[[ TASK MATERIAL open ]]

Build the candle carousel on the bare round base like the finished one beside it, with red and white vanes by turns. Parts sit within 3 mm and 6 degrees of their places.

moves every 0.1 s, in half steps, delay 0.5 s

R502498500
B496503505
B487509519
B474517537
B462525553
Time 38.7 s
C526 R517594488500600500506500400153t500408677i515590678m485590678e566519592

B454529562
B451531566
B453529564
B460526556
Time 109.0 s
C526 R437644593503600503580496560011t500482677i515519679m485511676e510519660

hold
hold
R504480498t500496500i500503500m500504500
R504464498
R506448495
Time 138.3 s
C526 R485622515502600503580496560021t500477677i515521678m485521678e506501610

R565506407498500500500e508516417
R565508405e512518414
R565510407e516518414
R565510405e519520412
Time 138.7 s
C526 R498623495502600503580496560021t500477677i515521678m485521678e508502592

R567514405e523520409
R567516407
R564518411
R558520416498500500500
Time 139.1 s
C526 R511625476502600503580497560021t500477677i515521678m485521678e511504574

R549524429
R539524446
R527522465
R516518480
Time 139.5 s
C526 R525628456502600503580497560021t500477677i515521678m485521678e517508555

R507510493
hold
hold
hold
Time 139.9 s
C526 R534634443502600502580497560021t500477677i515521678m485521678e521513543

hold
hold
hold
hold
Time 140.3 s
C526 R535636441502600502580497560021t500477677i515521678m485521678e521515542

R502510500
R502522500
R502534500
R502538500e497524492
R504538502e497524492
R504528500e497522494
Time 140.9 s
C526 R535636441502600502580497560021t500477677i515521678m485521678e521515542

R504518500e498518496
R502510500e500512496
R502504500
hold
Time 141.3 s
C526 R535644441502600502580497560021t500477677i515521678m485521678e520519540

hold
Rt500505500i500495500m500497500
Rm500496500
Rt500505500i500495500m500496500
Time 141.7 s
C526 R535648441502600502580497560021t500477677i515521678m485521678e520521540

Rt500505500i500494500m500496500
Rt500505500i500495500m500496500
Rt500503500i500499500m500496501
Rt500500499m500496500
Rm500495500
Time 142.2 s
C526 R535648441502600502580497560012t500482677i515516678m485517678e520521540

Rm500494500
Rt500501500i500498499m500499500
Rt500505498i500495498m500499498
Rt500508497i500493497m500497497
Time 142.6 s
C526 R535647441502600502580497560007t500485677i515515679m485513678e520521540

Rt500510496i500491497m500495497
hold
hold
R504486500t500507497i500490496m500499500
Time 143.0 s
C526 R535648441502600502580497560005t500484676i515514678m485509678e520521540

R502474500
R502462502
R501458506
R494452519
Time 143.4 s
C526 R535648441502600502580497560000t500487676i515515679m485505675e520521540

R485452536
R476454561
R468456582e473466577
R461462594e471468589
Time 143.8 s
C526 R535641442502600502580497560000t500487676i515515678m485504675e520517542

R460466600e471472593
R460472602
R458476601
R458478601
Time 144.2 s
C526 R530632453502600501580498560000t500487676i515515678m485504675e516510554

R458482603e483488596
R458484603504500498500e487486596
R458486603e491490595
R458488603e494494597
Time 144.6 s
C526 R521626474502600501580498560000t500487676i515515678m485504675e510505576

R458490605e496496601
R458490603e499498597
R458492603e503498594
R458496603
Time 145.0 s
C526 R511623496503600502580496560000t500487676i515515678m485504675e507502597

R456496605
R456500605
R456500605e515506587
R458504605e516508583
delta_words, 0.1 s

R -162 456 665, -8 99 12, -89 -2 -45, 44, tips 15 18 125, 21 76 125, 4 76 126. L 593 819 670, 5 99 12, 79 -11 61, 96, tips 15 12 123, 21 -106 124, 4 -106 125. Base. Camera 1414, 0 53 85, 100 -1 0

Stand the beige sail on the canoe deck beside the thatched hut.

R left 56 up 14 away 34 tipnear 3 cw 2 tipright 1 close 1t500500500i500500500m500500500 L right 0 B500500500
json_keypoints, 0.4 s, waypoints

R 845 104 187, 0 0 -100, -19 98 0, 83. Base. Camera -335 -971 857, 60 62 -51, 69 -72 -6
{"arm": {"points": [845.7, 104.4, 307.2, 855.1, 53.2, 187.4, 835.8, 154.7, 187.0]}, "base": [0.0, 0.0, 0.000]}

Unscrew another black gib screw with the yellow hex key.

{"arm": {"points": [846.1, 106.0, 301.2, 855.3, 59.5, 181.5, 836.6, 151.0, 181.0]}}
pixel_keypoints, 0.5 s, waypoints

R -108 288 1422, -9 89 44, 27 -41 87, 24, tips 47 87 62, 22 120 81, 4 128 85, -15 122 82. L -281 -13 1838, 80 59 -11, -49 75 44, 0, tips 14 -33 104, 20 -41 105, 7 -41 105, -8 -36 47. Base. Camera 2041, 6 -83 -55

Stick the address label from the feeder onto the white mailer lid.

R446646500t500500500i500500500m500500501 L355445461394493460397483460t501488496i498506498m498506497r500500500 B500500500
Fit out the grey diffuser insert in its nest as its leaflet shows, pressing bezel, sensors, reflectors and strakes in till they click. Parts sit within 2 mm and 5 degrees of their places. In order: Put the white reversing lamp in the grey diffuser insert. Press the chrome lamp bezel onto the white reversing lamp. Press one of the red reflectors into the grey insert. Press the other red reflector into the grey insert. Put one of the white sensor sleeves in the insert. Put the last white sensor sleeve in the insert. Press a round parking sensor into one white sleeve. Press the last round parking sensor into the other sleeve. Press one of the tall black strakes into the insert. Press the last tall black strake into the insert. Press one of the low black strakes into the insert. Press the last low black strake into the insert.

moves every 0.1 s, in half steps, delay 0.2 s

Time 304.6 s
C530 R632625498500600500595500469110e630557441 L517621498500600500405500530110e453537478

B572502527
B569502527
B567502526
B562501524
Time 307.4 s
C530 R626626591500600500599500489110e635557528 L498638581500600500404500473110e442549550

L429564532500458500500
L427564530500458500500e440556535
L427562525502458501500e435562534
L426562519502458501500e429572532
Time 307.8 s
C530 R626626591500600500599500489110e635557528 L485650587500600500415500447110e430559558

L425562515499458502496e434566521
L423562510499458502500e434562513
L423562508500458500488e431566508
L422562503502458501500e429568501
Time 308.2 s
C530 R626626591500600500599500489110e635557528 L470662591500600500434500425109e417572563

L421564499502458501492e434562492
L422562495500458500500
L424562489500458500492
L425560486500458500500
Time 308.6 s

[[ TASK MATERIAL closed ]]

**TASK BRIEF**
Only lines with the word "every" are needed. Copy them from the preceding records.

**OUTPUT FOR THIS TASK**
moves every 0.1 s, in half steps, delay 0.5 s
moves every 0.1 s, in half steps, delay 0.2 s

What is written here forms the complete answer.